Users say: But I followed the unwritten spec of "I'm allowed to cheat the rules and do whatever the heck I want, as long as it seems to work right now." And besides who can even understand all the rules, there's too many and they're too complex to understand.

Continued attacks on HTTP/2

Posted Apr 11, 2024 22:30 UTC (Thu) by ballombe (subscriber, #9523) [Link] (1 responses)

> If we're sure hard things are just always a bad idea then I agree that's a win for C. But, maybe hard things are sometimes a good idea, and then in C you're going to really struggle.

Agreed. But the tendency is to do hard thing when it is not needed. Security requires you to pick
the simplest possible solution instead.

Continued attacks on HTTP/2

Posted Apr 12, 2024 3:25 UTC (Fri) by wtarreau (subscriber, #51152) [Link]

> Security requires you to pick the simplest possible solution instead.

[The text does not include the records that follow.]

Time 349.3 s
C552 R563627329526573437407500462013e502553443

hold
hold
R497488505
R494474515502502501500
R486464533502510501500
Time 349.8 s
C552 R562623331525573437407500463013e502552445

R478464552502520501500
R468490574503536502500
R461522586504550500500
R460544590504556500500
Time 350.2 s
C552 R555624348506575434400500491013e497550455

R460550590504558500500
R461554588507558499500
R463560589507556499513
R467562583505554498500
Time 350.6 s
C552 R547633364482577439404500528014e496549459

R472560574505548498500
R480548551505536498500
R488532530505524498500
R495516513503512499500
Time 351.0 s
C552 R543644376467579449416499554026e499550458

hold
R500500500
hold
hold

It's rarely that simple, otherwise all products would be secure by design. The reality is that it depends a lot on how the product is used and the risks it faces. The biggest security risk for edge HTTP servers is DoS and dealing with DoS requires to do complex things to remain efficient in all situations. What makes some vulnerable to DoS precisely is to apply the principle of the simplest solution. Simple is easy to audit but often also easy to DoS.

Continued attacks on HTTP/2

Posted Apr 11, 2024 16:07 UTC (Thu) by nomaxx117 (subscriber, #169603) [Link] (11 responses)

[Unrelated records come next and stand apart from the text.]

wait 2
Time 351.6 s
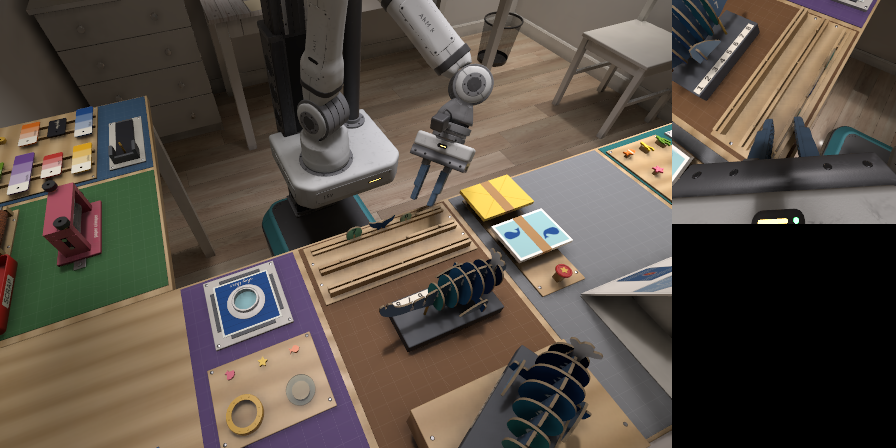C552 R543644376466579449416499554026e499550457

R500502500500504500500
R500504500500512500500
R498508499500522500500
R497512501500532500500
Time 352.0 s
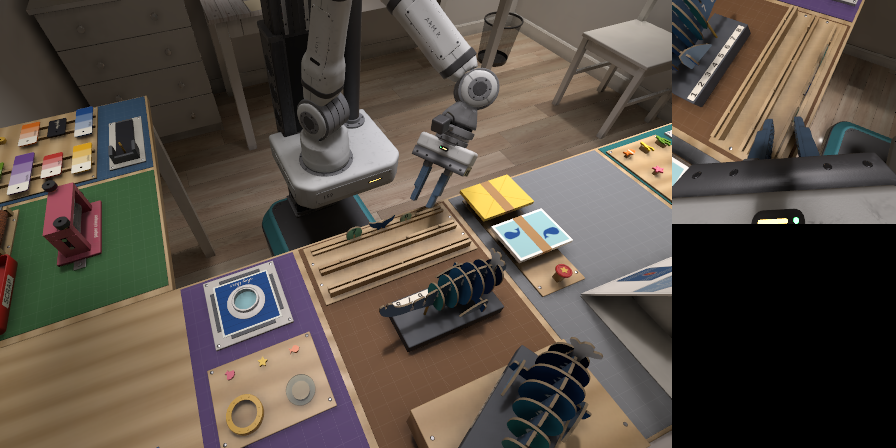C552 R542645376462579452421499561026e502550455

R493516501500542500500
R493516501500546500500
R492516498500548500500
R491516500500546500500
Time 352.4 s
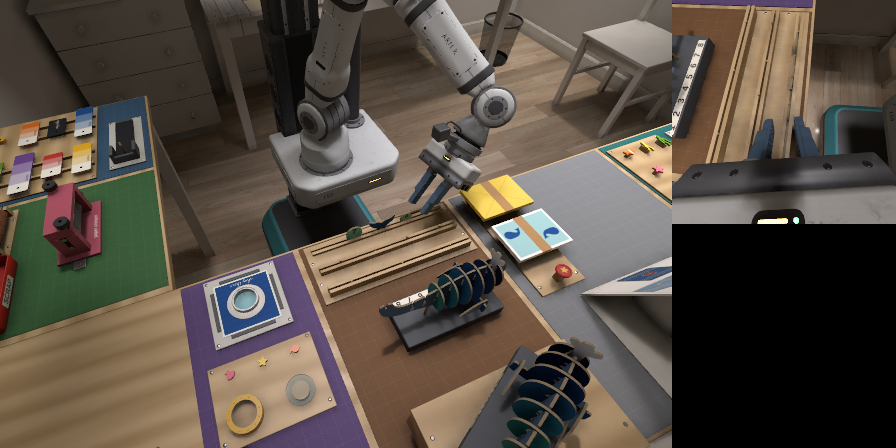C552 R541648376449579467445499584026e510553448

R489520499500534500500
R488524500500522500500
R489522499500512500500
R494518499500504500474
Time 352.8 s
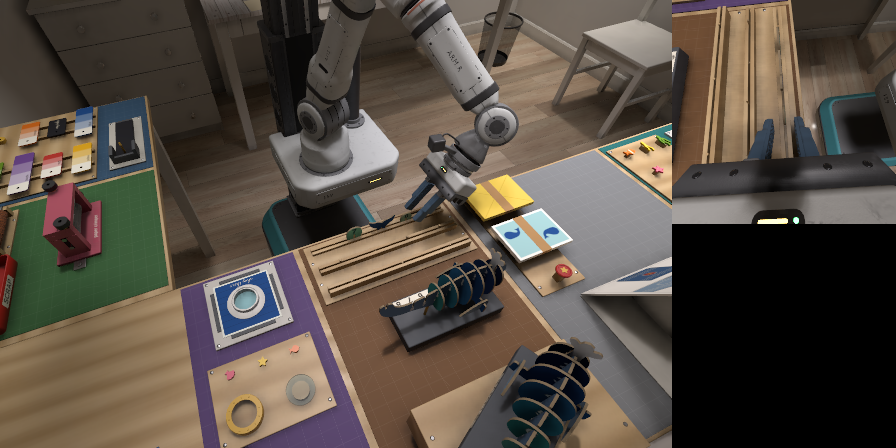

At least in the case of Rust's hyper crate (which I am one of the maintainers of), our impact was more to do with the fact that parsing frames like this is cpu usage that users wouldn't be able to catch normally via looking at logs - we actually never had the memory issues because we already limited the amount of headers we will buffer and store.

Rust is honestly a pretty good language for this stuff specifically because it's a lot more flexible than C is and we can express much simpler and easier to follow logic around asynchronous patterns than in C. It's a lot easier to review and audit code using futures rather than a complex state machine in an epoll callback table.

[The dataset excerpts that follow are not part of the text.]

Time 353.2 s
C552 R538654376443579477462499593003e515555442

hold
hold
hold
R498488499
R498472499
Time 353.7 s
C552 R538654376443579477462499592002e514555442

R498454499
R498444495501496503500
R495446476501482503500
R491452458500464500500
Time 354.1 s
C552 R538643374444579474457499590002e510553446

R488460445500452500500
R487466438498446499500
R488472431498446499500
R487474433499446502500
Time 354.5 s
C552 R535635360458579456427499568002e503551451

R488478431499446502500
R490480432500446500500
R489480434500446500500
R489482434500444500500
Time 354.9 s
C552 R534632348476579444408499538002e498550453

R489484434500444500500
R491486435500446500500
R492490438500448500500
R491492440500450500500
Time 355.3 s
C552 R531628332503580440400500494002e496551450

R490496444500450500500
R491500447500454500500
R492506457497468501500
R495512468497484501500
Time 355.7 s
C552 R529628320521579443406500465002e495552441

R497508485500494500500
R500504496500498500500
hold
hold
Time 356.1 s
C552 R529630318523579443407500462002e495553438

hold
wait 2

Also, a lot of the folks using Rust to build these sorts of things are pretty experienced in those useful patterns that come from C ;)

Continued attacks on HTTP/2

Posted Apr 11, 2024 17:59 UTC (Thu) by wtarreau (subscriber, #51152) [Link] (10 responses)

> At least in the case of Rust's hyper crate (which I am one of the maintainers of), our impact was more to do with the fact that parsing frames like this is cpu usage that users wouldn't be able to catch normally via looking at logs - we actually never had the memory issues because we already limited the amount of headers we will buffer and store.

OK that's good to know.

> Rust is honestly a pretty good language for this stuff specifically because it's a lot more flexible than C is and we can express much simpler and easier to follow logic around asynchronous patterns than in C.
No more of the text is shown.